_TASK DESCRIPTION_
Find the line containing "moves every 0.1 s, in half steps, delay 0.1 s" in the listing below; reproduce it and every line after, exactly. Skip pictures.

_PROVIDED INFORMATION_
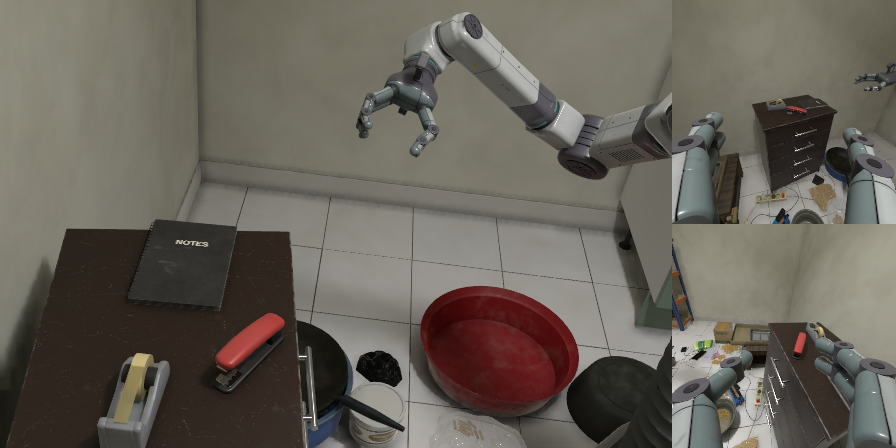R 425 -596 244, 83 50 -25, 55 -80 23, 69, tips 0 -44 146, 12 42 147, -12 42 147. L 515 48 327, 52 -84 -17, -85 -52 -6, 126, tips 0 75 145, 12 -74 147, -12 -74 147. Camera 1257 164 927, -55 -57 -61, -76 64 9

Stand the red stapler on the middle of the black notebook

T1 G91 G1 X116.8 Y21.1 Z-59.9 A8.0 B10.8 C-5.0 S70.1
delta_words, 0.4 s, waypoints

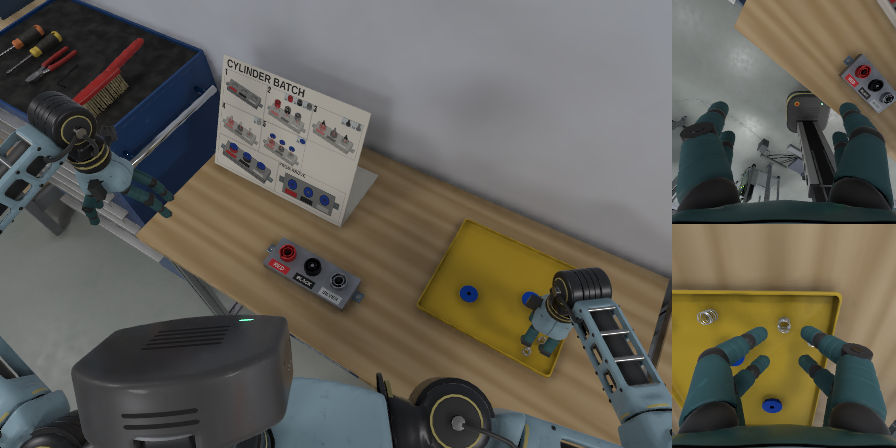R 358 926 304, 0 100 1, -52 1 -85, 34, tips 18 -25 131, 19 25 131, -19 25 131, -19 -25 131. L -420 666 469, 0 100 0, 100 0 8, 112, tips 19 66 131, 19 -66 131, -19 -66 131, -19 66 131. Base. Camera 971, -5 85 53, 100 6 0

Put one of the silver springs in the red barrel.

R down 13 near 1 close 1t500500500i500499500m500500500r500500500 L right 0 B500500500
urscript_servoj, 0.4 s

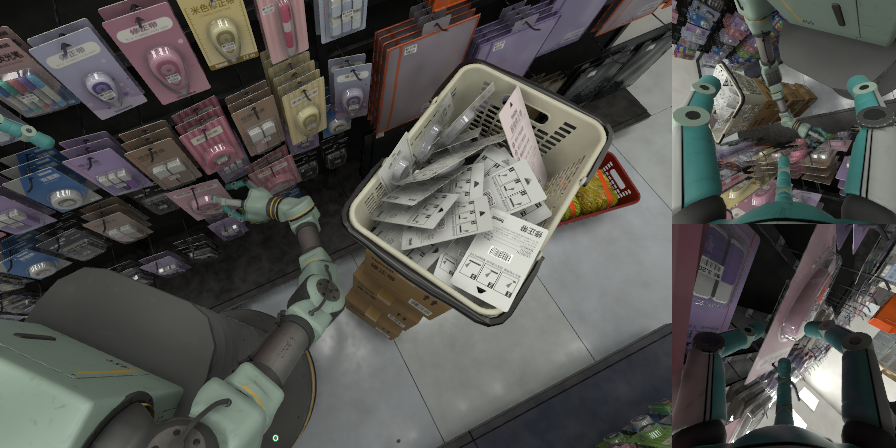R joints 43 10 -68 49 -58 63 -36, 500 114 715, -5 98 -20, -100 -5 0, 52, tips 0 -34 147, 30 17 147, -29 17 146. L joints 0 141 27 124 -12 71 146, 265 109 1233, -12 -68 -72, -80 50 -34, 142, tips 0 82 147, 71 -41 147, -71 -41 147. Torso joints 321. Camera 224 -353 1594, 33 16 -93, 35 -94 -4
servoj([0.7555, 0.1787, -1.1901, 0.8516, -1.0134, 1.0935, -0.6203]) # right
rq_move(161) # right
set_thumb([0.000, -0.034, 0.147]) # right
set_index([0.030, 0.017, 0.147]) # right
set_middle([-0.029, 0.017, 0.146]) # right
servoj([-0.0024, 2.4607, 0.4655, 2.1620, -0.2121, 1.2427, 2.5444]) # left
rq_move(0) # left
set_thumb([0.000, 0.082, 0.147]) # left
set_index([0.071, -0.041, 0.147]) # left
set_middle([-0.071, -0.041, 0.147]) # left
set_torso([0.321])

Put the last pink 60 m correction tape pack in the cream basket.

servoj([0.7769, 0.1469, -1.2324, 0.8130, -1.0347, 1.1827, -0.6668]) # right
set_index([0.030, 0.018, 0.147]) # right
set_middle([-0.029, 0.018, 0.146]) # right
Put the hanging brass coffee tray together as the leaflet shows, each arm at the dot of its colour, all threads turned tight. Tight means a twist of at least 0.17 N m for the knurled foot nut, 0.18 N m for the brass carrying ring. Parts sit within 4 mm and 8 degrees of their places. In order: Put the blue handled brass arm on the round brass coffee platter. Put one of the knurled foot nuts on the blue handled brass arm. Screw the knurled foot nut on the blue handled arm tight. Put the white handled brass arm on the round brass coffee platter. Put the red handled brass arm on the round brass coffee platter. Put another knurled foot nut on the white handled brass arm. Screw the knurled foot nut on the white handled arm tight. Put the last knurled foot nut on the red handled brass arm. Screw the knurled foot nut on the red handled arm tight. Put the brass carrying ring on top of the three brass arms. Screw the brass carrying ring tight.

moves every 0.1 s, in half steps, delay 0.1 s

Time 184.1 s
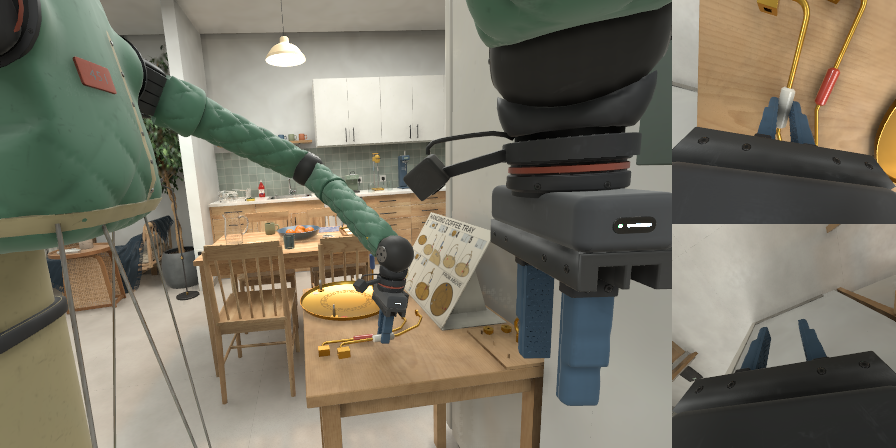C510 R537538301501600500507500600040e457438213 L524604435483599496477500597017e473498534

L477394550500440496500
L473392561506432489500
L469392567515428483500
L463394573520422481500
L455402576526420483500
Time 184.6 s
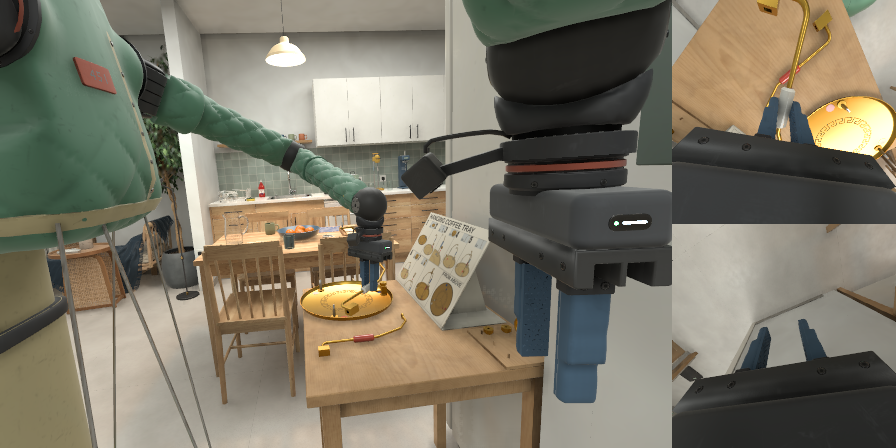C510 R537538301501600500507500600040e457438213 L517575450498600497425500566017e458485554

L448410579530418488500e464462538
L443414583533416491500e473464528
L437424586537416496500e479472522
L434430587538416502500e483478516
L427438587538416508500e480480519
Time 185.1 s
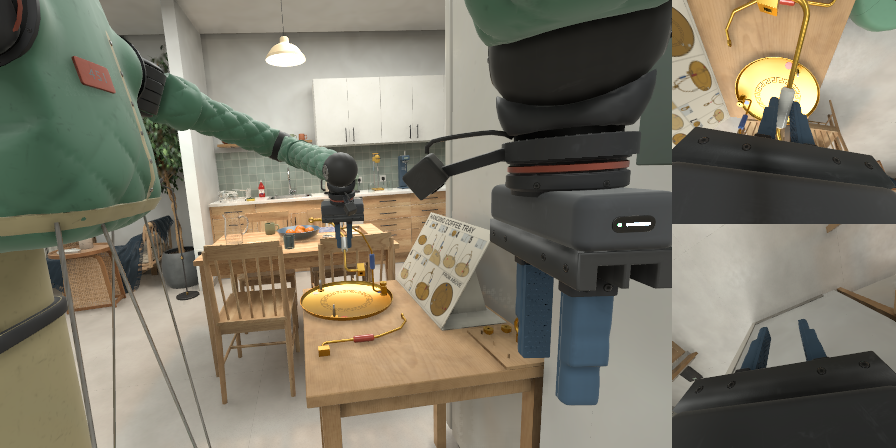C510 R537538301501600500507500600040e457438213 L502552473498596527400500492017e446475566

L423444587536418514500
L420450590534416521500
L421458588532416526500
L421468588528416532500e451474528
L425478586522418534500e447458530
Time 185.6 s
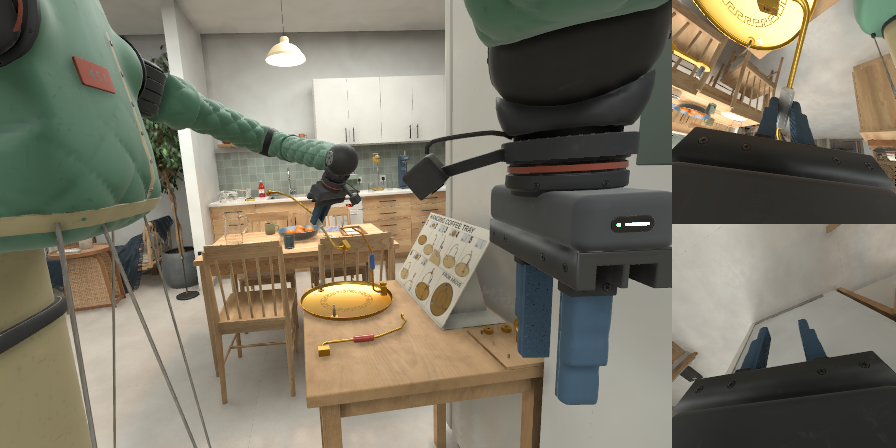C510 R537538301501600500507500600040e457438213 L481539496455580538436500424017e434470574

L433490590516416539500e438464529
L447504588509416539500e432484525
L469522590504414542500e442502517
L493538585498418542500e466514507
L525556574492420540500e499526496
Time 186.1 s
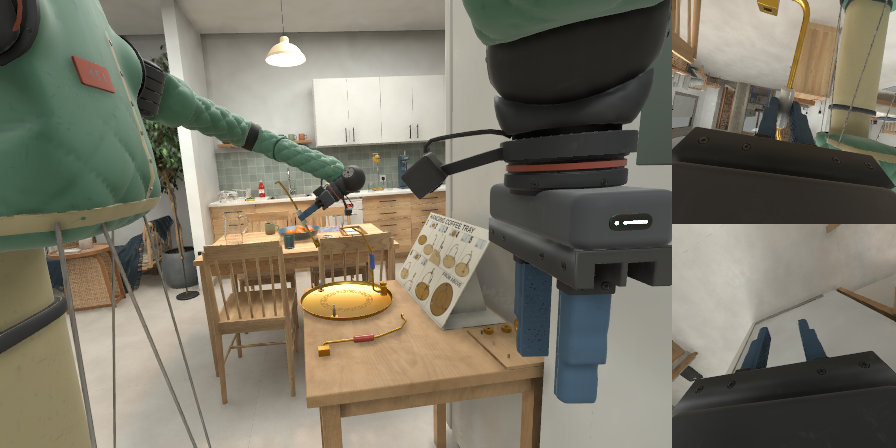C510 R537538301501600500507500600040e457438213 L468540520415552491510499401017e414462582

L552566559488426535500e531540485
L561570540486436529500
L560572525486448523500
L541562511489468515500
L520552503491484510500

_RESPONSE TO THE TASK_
moves every 0.1 s, in half steps, delay 0.1 s

Time 184.1 s
C510 R537538301501600500507500600040e457438213 L524604435483599496477500597017e473498534

L477394550500440496500
L473392561506432489500
L469392567515428483500
L463394573520422481500
L455402576526420483500
Time 184.6 s
C510 R537538301501600500507500600040e457438213 L517575450498600497425500566017e458485554

L448410579530418488500e464462538
L443414583533416491500e473464528
L437424586537416496500e479472522
L434430587538416502500e483478516
L427438587538416508500e480480519
Time 185.1 s
C510 R537538301501600500507500600040e457438213 L502552473498596527400500492017e446475566

L423444587536418514500
L420450590534416521500
L421458588532416526500
L421468588528416532500e451474528
L425478586522418534500e447458530
Time 185.6 s
C510 R537538301501600500507500600040e457438213 L481539496455580538436500424017e434470574

L433490590516416539500e438464529
L447504588509416539500e432484525
L469522590504414542500e442502517
L493538585498418542500e466514507
L525556574492420540500e499526496
Time 186.1 s
C510 R537538301501600500507500600040e457438213 L468540520415552491510499401017e414462582

L552566559488426535500e531540485
L561570540486436529500
L560572525486448523500
L541562511489468515500
L520552503491484510500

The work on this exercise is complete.